To set up the project, follow these steps:
- Clone the repository:
git clone https://github.com/kirill-rubashevskiy/graildient-descent.git
cd graildient-descent
- Install the dependencies and set up pre-commit hooks (for Contributors):
For End Users:
poetry install --without dev
For Contributors:
poetry install --with dev
poetry run pre-commit install
The GrailedScraper
is a Python class designed to scrape sold item listings from
Grailed. It collects details such as item names,
descriptions, details, sold prices, and images, which are then used for further
processing and analysis.
Ensure your environment variables for Grailed credentials are set up, or pass them
directly when initializing the GrailedScraper
.
from data_collection.scraper import GrailedScraper
scraper = GrailedScraper(email='grailed_email', password='grailed_password')
listings_data, cover_imgs, errors = scraper.scrape()

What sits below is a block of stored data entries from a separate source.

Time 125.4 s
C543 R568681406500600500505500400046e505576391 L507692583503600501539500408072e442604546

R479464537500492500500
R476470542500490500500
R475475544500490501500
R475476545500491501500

Ensure you comply with Grailed’s Terms of Service when scraping data.
The ETL (Extract, Transform, Load) pipeline is designed to collect, process and manage data from the Grailed website. The pipeline is implemented using Apache Airflow and performs the following tasks:
- Extract: Collect data from Grailed using the
GrailedScraper
- Transform: Process and clean the collected data
- Load: Load the cleaned data into the target data storage
Refer to the Airflow documentation for more details on managing and configuring DAGs.
-
Install Dependencies:
Ensure that you have all necessary dependencies installed. Run the following command to install the required Python packages via Poetry:
poetry install
-
Install Apache Airflow:
Apache Airflow must be installed using pip as Poetry installation is not supported by Apache Airflow. Install Airflow with the following command:
pip install apache-airflow
-
Configure Airflow:
Airflow requires a proper configuration. Set up your Airflow environment by initializing the database and starting the web server and scheduler.
airflow db init airflow webserver airflow scheduler
-
Set Up Airflow Variables:
Define any required Airflow variables (e.g., connection strings, paths) using the Airflow UI or command line.
-
Start Airflow:
airflow webserver airflow scheduler
-
Trigger the DAG:
airflow dags trigger grailed_etl_dag
You can run machine learning experiments either as single runs or as multiple runs using wandb sweeps.
To run a single experiment with custom arguments, use the following command:
python3 -m fire graildient_descent/experiment.py run_experiment --arg1 value1 --arg2 value2
Replace --arg1, --arg2, etc., with actual arguments and their values specific to the experiment configuration.
For running multiple experiments using Weights & Biases (wandb) sweeps, configure your sweep in the wandb sweep configuration file, then initiate the sweep:
-
Create a Sweep:
First, define your sweep configuration (e.g., in sweeps/config.yaml).
-
Run the Sweep:
Start the sweep using:
wandb sweep sweeps/config.yaml
-
Launch Agents:
After starting the sweep, you can launch multiple agents to run the experiments:
PYTHONPATH=. wandb agent <sweep_id>
The ML experiments achieved significant improvements over the baseline model:
- Best performing model: CatBoost with combined tabular and text features
- Final RMSLE: 0.64 (37.1% improvement over baseline)
- Key improvements came from:
- Using CatBoost model (31% improvement over baseline)
- Combining tabular and text features (7% improvement over tabular-only model)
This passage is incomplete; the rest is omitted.